Ever since then-President Donald Trump received a then-experimental monoclonal antibody treatment of Covid-19 in 2020, Republicans have elevated the antibody cocktail above vaccines and bizarrely promoted the treatment as a symbol of libertarian autonomy.
In a raging pandemic, we should not offer treatments to patients that do not work.
Made in a laboratory and administered by injection to fight Covid, monoclonal antibodies were previously shown to reduce hospitalizations and prevent severe disease. Two of the leading monoclonal antibody treatments have been shown in multiple studies to be ineffective against omicron, which accounts for more than 99 percent of current cases. Those findings prompted the Federal Drug Administration to restrict the use of the treatments.
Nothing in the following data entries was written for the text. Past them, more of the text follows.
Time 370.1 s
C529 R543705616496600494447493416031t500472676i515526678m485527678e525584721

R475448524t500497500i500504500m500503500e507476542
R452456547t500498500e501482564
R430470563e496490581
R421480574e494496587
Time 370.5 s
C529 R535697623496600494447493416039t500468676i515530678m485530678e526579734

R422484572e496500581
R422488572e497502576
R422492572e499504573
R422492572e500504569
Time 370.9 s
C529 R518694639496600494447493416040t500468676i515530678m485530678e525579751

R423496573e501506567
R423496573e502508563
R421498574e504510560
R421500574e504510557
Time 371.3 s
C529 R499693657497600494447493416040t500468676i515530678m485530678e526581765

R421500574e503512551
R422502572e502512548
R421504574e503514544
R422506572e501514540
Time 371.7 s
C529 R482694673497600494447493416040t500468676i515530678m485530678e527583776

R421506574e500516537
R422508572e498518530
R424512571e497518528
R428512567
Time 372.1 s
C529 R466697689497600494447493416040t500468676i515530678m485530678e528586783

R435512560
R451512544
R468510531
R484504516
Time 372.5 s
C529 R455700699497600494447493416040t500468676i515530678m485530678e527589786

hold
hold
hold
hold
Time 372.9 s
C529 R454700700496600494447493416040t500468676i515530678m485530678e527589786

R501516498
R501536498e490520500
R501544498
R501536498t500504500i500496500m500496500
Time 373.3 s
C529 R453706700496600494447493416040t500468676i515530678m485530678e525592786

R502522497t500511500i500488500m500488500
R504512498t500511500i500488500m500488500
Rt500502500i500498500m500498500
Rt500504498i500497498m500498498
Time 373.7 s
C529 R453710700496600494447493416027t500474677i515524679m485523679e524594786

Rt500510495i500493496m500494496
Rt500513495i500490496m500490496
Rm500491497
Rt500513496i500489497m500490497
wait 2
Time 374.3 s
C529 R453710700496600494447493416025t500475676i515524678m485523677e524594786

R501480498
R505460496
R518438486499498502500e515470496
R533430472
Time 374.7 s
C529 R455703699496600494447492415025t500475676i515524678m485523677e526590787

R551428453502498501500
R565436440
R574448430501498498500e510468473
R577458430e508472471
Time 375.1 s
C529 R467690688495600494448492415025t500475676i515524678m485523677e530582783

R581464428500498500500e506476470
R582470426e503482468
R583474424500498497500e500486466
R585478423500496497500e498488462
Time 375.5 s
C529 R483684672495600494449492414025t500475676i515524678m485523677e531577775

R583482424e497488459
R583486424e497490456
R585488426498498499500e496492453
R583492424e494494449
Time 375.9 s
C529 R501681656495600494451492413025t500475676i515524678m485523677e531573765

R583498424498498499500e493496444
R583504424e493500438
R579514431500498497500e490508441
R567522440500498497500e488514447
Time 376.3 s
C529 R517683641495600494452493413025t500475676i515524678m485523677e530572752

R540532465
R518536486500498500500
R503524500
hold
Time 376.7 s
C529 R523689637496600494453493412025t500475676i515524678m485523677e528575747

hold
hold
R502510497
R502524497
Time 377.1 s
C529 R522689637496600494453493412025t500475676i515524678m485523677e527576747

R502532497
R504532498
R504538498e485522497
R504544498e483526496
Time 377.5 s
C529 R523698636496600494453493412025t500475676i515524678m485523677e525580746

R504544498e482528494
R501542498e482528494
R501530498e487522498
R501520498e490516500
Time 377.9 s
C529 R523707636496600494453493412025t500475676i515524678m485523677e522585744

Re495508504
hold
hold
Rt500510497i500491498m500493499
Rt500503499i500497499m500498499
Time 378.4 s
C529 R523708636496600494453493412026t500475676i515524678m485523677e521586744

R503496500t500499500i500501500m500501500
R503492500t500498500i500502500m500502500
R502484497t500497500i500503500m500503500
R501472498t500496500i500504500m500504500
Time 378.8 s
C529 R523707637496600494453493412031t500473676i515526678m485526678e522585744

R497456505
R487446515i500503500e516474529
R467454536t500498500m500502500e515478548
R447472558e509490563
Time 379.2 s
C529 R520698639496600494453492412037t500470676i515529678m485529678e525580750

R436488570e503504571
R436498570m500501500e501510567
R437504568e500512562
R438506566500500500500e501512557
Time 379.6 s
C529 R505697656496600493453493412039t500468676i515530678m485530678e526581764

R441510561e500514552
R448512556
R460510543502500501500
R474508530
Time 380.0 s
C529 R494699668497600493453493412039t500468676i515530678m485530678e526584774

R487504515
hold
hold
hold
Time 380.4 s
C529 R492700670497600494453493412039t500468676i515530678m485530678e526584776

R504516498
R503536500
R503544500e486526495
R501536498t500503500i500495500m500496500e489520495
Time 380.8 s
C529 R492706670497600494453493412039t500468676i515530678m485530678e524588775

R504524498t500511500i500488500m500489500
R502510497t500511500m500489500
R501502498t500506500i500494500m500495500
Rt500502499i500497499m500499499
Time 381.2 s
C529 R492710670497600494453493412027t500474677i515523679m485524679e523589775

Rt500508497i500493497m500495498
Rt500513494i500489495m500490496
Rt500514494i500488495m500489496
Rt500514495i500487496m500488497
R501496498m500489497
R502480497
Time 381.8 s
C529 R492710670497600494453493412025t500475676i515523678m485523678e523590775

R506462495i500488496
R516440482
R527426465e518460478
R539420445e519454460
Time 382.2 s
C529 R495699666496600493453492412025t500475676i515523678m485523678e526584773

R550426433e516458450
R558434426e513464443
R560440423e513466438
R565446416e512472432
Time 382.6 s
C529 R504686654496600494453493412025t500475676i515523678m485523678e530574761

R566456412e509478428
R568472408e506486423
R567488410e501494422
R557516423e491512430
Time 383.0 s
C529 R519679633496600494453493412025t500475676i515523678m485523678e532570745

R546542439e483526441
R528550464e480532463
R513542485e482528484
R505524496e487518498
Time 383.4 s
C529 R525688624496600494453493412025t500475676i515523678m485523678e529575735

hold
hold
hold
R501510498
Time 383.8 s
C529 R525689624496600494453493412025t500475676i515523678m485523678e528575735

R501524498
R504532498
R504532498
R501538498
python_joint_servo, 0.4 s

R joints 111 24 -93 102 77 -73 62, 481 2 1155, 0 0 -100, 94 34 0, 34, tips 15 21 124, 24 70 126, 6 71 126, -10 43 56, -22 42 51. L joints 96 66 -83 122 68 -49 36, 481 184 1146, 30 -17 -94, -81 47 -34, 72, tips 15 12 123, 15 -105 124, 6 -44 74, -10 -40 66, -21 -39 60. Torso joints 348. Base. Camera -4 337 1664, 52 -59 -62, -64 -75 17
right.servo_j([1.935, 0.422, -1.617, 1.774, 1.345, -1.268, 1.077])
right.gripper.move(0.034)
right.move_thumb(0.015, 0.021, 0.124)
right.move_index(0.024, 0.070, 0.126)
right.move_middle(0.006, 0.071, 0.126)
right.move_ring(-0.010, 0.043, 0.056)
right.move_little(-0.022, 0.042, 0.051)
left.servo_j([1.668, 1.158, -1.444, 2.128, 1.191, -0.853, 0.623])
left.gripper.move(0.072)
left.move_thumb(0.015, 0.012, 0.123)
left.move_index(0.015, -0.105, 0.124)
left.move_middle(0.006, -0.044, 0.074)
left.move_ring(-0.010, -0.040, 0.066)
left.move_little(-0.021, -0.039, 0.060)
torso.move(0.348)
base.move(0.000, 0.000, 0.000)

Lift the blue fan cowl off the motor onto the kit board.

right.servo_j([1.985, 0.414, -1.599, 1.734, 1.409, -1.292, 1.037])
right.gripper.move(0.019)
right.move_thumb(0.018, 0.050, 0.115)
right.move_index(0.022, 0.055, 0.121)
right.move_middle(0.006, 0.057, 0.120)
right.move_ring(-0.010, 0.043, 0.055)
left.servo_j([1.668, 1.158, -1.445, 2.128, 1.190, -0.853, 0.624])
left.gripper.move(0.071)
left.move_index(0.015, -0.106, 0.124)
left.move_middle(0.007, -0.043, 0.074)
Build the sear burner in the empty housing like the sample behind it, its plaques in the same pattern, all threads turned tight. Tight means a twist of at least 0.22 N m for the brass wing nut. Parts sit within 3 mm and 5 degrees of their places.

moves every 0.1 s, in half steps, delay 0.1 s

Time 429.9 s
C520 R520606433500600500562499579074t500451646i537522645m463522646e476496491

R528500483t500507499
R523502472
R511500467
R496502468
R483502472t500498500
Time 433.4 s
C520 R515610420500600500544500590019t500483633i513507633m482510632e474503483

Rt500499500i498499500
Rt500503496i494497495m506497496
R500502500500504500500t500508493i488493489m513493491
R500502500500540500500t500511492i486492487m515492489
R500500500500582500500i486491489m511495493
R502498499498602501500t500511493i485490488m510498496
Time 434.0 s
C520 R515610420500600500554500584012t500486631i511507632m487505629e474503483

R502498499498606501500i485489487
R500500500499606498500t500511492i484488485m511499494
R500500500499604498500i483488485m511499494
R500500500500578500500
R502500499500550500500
However, Florida Gov. Ron DeSantis has vowed to fight the Biden administration to make the treatments available to Floridians. “People have a right to access these treatments, and to revoke it on this basis is just fundamentally wrong and we’re going to fight back,” he said Tuesday at a news conference. If the governor, a Republican, had his way, there would be dozens of monoclonal antibody administration sites across the state, each one staffed with health care workers who are in short supply, each one wasting taxpayer dollars and each one injecting treatments into Americans that not only don’t help them but may even subject them to harmful side effects.
The political tribalism that the pandemic has laid bare has led to certain ineffective treatments for Covid acquiring a symbolic meaning. Ivermectin is no longer a substance to treat parasitic disease but a gateway to purported freedom. Hydroxychloroquine, which has been used to treat malaria, is still being promoted as a silver bullet that creates the foundation for personal choice. Now monoclonal antibodies, which were effective for previous variants of the coronavirus, are similarly being held up as the more freedom-loving response to the pandemic. Vaccines are described as the shackles of a totalitarian state.
We keep seeing variations of the same theme: Drugs and treatments that have proved to be ineffective are described as life-saving alternatives to vaccination, which dangerously gives the public false hope and steers them away from the best protection we have.